The best way to learn is by practice isn't ? So let's get started with a use case example. 
Let's suppose that you want to scrape data about electric bikes from Alibaba.com.

*   **`run-scrapper`:**  Initiates scraping of Alibaba.com based on the provided keywords.

    ```bash
    python src/app.py run-scrapper "electric bikes" --html-folder bike_results
    ```
if `--html-folder` is not provided, a folder with sanitized keywords as name will be automatically created and should result to `electric_bikes` as a results folder name.
after that  `bike_results` directory has been created and should contains all html files from alibaba.com matching your keywords.
    *   **`key_words` (required):** The search term(s) for finding products on Alibaba. Enclose multiple keywords in quotes.
    *   **`--html-folder` (optional):** Specifies the directory to store the raw HTML files. If omitted, a folder with sanitized keywords as name will be automatically created.
  
Then you must initialize a database. Mysql and sqlite are supported.
*   **`db-init`:**  Configures the database connection settings.

    **MySQL Example:**
    ```bash
    python src/app.py db-init mysql --user your_username --password your_password --db-name alibaba_products 
    ```
**NB: This commands will save your credentials in `db_credentials.json` file, so when you will need to update your database, simply run `python src/app.py db-update  mysql --kw-results bike_results` to automatically update your database. What if you want to change something while you update the database?

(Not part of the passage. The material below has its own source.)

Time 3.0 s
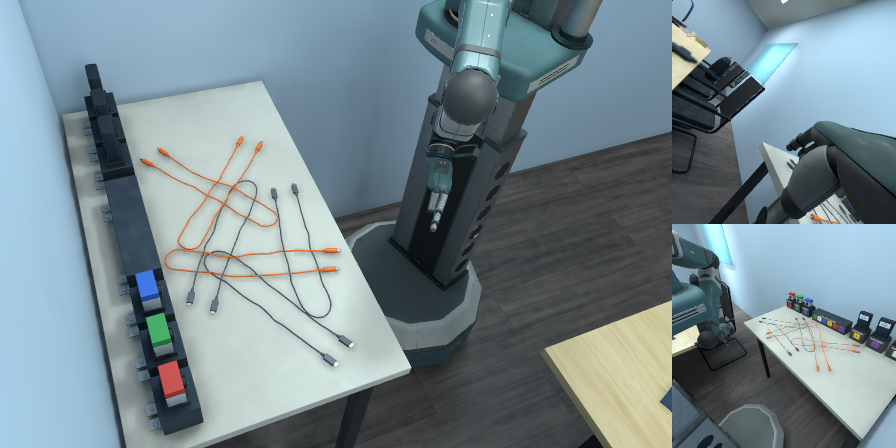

Assuming that you have run another scraping command and you to save this data in another schema whitout update credential file your rewriting all theses parameter just to change your database name then, simply run `python src/app.py db-update  mysql --kw-results another_keyword_folder_result --db-name another_database_name`.**
   
    **SQLite Example:**
    ```bash
    python src/app.py db-init sqlite --sqlite-file alibaba_data
    ```
    *   **`--engine` (required):** Choose either `sqlite` or `mysql`.
    *   **`--sqlite-file` (optional, SQLite only):**  The name for your SQLite database file (without the extension).
    *   **`--host`, `--port`, `--user`, `--password`, `--db-name` (required for MySQL):**  Your MySQL database connection details.

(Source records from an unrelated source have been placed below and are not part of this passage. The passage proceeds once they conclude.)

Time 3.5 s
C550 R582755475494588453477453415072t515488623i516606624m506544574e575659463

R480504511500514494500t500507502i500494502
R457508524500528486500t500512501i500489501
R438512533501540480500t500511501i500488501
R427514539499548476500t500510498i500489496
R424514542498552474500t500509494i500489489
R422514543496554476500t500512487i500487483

As soons as your database is initialized, you can update it with the scraped data.
*   **`db-update`:** Updates your chosen database with the scraped data.
**NB: If for any reason you encounter an issue with async api which is set by default, you can use instead sync api by specifying `--sync-api` flag cause is more stable than the other.**

    **MySQL Example:**
    ```bash
    python src/app.py db-update  mysql --kw-results bike_results 
    ```

    **SQLite Example:**
    ```bash
    python src/app.py db-update  sqlite --kw-results bike_results --filename alibaba_data
    ```

    *   **`--db-engine` (required):** Select your database engine: `sqlite` or `mysql`.
    *   **`--kw-results` (required):**  The path to the folder containing the HTML files generated by the `run-scrapper` command.
    *   **`--filename` (required for SQLite):** If you're using SQLite, provide the desired filename for your database. whitout any extension.


## Future Enhancements

This project has a lot of potential for growth! Here are some exciting features I'm considering for the future:

*   **Data Export:** Add functionality to export scraped data to various formats like CSV and Excel spreadsheets for easier analysis and sharing.
*   **PostgreSQL Support:**  Expand database compatibility to include PostgreSQL, giving users more database choices.
*   **Retrieval Augmented Generation (RAG):** Integrate a RAG system that allows users to ask natural language questions about the scraped data, making it even more powerful for insights.

## Contributions Welcome!

I believe in the power of open source! If you'd like to contribute to this project, feel free to fork the repository, make your changes, and submit a pull request. I'm always open to new ideas and improvements.

## License

This project is licensed under the [Gnu General Public License Version **3**](COPYING).